D'après l'enquête MICS 2000, les pourcentages d'enfants recevant l'allaitement maternel exclusif jusqu'au troisième mois étaient de 43,7% chez les garçons, 48,7% chez les fillettes, 43,7% en milieu urbain et 48,7% en milieu rural.
Dans la dernière enquête nationale en 2000, la prévalence de la malnutrition chez les enfants en age préscolaires (définie selon les trois indicateurs anthropométriques) était inférieure à 5%, avec des différences minimales entre les régions. Les plus touchées étaient les zones rurales et la région Occidente où la prévalence de retard de croissance atteignait 7%. Ces taux de malnutrition sont peu élevés et font de Cuba un des pays en voie de développement les plus à l'avant-guarde. D'autre part, l'excès de poids et l'obésité ont augmenté dans les années 1980, pour ensuite diminuer en 1993 et 1998 jusqu'à atteindre environ 5%.
L'indice de masse corporelle (IMC) chez les adolescents met en évidence que jusqu'à l'age des 18 ans les filles ont des valeurs supérieures à celles des garçons et au delà des 19 ans la médiane des garçons dépasse celle des filles.
Quant à l'état nutritionnel des adultes, on observe qu'environ 9% des femmes et 6% des hommes ont un IMC inférieur à 18,5 et présentent donc une déficience énergétique chronique. Il faut signaler par contre que l'excès de poids et l'obésité sont particulièrement élevés, étant présents chez 37% des femmes et 32% des hommes.
La carence en iode, mesurée par iodurie, ne représente pas un problème à Cuba. Néanmoins il reste des zones montagneuses où les taux de iodurie sont inférieurs à 20 µg/L. Actuellement, à Cuba, tout le sel destiné à la consommation est iodé. D'après les évaluations biochimiques conduites dans le pays, la carence en vitamine A ne représente pas un problème de santé publique.

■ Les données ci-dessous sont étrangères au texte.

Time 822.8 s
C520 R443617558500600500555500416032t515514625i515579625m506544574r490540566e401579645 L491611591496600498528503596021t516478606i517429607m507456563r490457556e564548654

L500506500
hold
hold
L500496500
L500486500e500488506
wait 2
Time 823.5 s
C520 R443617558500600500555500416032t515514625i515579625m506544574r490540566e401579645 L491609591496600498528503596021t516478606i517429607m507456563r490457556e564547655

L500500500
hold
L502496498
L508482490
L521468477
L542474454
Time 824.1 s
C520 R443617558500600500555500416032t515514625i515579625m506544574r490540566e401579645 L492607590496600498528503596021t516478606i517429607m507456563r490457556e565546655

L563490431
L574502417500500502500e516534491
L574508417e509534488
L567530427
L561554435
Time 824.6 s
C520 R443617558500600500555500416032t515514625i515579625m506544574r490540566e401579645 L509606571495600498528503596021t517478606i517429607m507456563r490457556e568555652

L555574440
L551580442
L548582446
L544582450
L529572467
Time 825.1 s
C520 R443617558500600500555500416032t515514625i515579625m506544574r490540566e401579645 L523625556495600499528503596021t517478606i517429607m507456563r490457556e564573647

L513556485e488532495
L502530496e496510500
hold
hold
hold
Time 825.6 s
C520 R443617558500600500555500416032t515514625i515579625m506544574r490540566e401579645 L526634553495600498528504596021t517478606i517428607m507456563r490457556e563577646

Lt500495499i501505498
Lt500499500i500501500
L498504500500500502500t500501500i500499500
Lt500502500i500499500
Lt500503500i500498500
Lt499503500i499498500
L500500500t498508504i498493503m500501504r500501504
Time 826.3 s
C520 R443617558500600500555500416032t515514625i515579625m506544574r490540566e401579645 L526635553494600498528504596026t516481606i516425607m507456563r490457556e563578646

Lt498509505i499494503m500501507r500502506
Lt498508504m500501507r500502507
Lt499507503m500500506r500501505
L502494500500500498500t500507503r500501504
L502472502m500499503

L'anémie ferriprive est la carence en micronutriments la plus répandue à Cuba et touche plus particulièrement les femmes enceintes, les femmes en age de procréer et les enfants en bas age. Bien que les prévalences soient élevées chez certains groupes de population, la majorité correspond à une anémie légère. Un Plan national pour la prévention et le contrôle de l'anémie ferriprive est actuellement en cours et prévoie la supplémentation de fer, l'enrichissement en fer des aliments et d'autres mesures de santé publique.